Supplementary Materials
Videos accompanying this article are available in the supporting information here.
Video 1. Clip one: case 1, eye movement. Normal range and smooth pursuit with no nystagmus. Clip two: case 1, tandem gait with DBS switched on. Considerable staggering, with difficulties in half turn. No support needed. Dystonic posturing of the right arm. Clip three: case 1, tandem gait with DBS switched off for 24 hours. Patient falls and requires support. Increase in myoclonus observed.
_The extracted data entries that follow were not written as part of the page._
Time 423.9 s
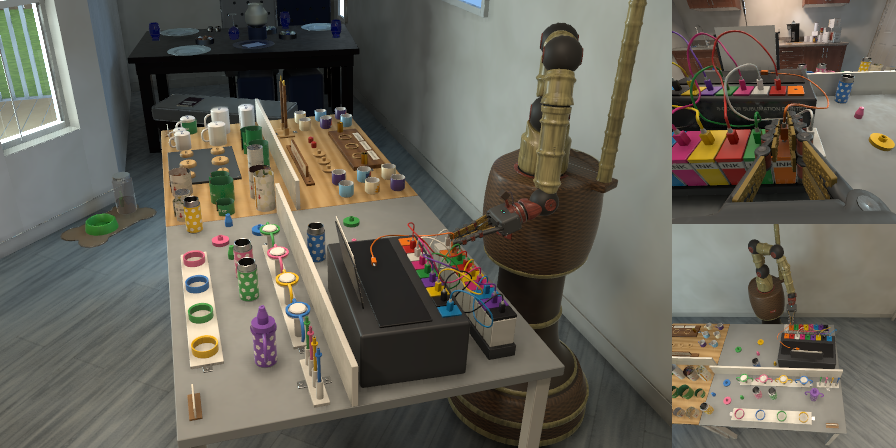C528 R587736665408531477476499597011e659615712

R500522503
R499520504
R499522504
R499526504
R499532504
Video 2. Clip one: case 2, eye movements. Myoclonic movements of the body and head can be seen. Smooth pursuit is broken into saccades with full movement in the horizontal plane. There is a supranuclear up‐gaze palsy with normal down‐gaze. Clip two: case 2, myoclonus. Patient lying and cannot sit unaided. Generalized myoclonic movements of the entire body are seen. Action myoclonus is evident when patient attempts bilateral finger taps. Clip three: case 2, myoclonus and pes cavus. View of patient's lower limbs demonstrating pes cavus and myoclonus. Clip four: case 3, eye movements. Myoclonic movements of the face can be seen. Smooth pursuit is broken into saccades with full movement in the horizontal plane. There is a supranuclear up‐gaze palsy with normal down‐gaze.